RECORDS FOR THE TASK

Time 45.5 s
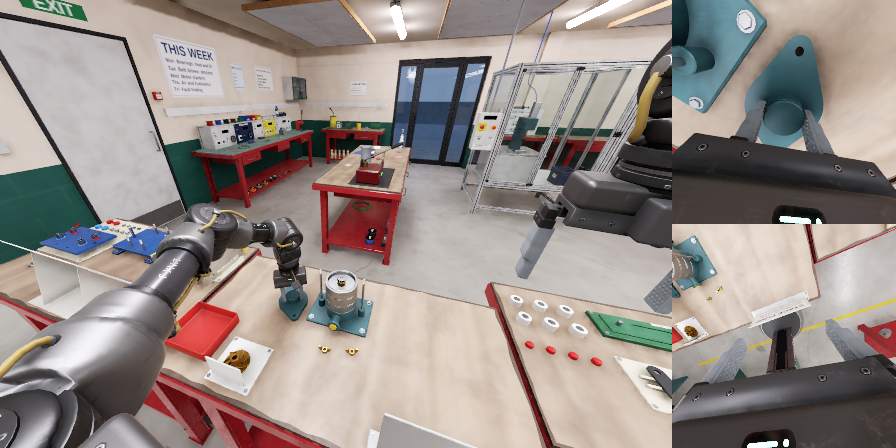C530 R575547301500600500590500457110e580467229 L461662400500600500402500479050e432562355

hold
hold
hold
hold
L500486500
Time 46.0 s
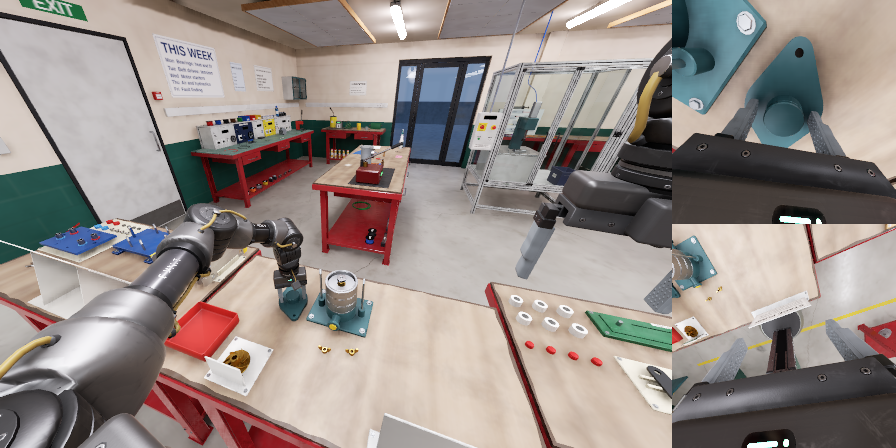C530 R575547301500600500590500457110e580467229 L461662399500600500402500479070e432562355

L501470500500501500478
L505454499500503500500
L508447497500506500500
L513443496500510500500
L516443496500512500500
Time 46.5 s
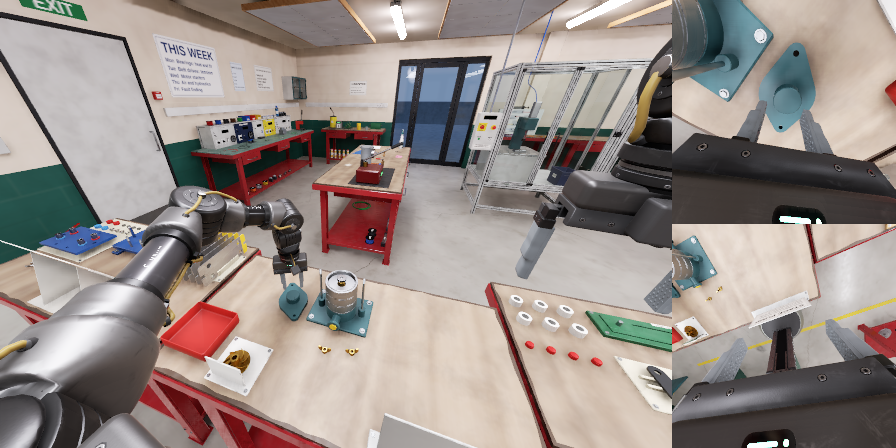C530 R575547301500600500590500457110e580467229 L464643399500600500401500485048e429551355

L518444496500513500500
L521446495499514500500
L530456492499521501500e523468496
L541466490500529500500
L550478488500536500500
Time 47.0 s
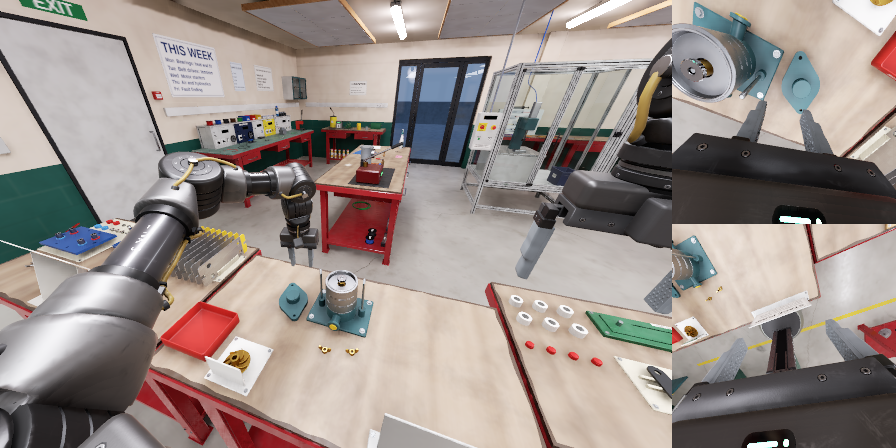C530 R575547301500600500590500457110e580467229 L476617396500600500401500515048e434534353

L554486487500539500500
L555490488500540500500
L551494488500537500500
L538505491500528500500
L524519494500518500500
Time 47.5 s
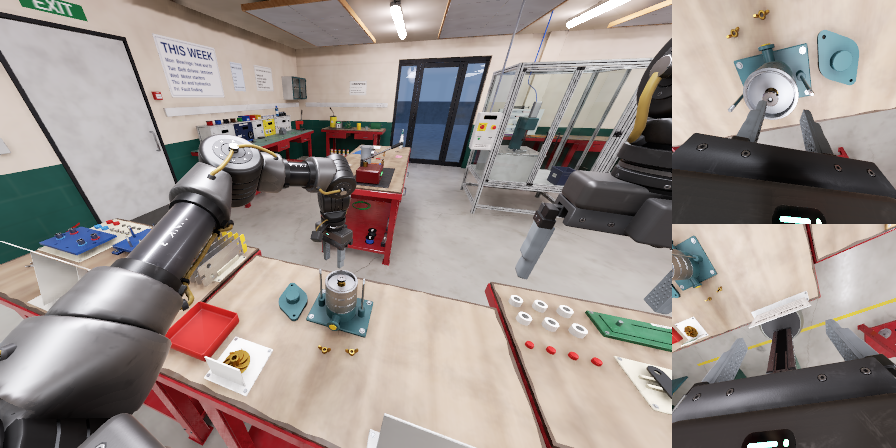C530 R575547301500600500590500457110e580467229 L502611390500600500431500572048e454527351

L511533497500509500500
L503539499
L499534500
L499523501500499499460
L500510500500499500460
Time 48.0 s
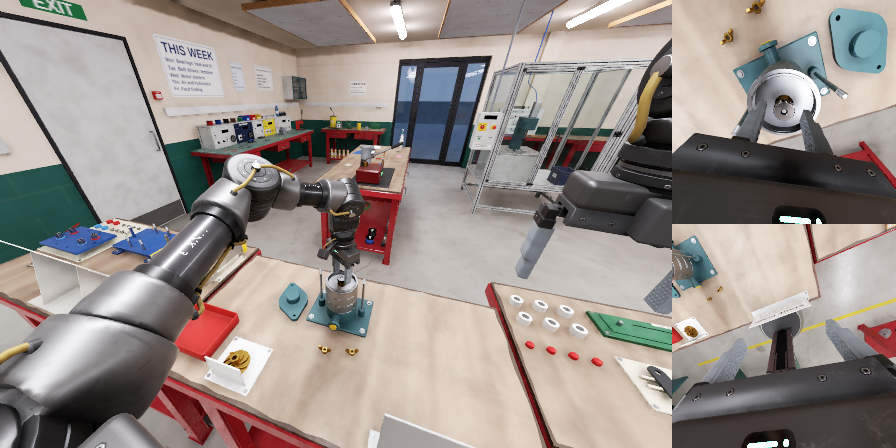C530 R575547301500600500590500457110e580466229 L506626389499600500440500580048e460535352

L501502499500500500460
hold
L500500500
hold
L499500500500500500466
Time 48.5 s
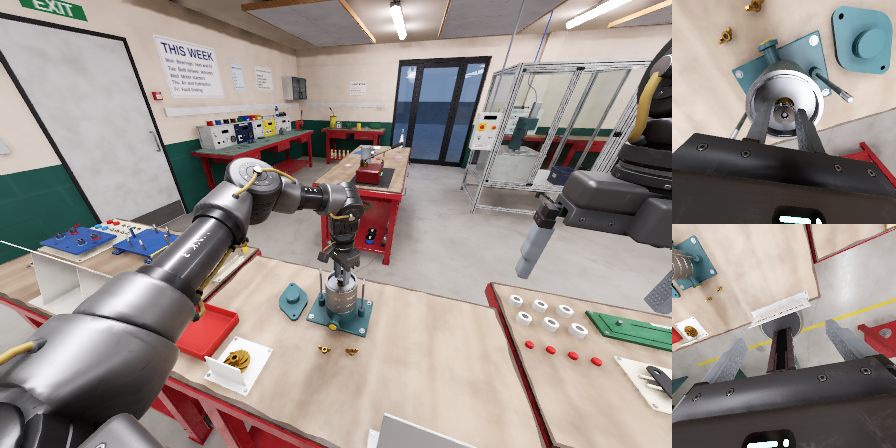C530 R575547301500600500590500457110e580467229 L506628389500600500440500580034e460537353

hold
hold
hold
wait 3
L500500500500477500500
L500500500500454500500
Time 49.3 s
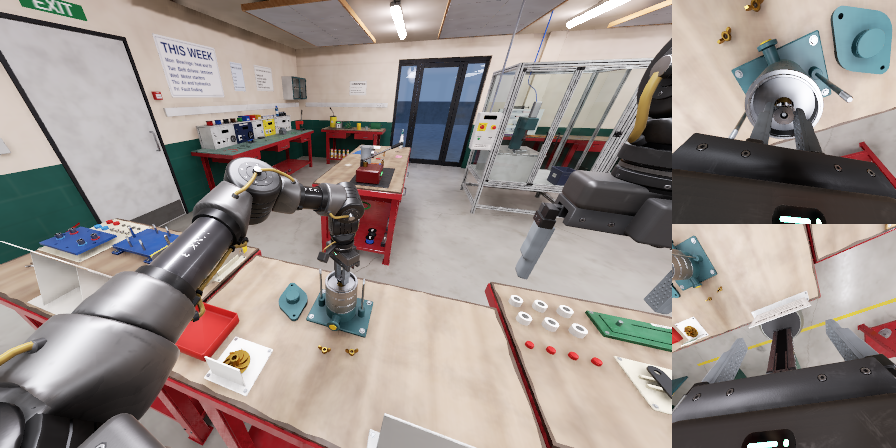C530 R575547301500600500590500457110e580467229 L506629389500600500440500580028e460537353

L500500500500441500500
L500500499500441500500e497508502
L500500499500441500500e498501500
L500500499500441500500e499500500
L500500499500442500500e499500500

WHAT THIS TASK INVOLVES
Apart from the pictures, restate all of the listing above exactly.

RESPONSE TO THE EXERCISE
Time 45.5 s
C530 R575547301500600500590500457110e580467229 L461662400500600500402500479050e432562355

hold
hold
hold
hold
L500486500
Time 46.0 s
C530 R575547301500600500590500457110e580467229 L461662399500600500402500479070e432562355

L501470500500501500478
L505454499500503500500
L508447497500506500500
L513443496500510500500
L516443496500512500500
Time 46.5 s
C530 R575547301500600500590500457110e580467229 L464643399500600500401500485048e429551355

L518444496500513500500
L521446495499514500500
L530456492499521501500e523468496
L541466490500529500500
L550478488500536500500
Time 47.0 s
C530 R575547301500600500590500457110e580467229 L476617396500600500401500515048e434534353

L554486487500539500500
L555490488500540500500
L551494488500537500500
L538505491500528500500
L524519494500518500500
Time 47.5 s
C530 R575547301500600500590500457110e580467229 L502611390500600500431500572048e454527351

L511533497500509500500
L503539499
L499534500
L499523501500499499460
L500510500500499500460
Time 48.0 s
C530 R575547301500600500590500457110e580466229 L506626389499600500440500580048e460535352

L501502499500500500460
hold
L500500500
hold
L499500500500500500466
Time 48.5 s
C530 R575547301500600500590500457110e580467229 L506628389500600500440500580034e460537353

hold
hold
hold
wait 3
L500500500500477500500
L500500500500454500500
Time 49.3 s
C530 R575547301500600500590500457110e580467229 L506629389500600500440500580028e460537353

L500500500500441500500
L500500499500441500500e497508502
L500500499500441500500e498501500
L500500499500441500500e499500500
L500500499500442500500e499500500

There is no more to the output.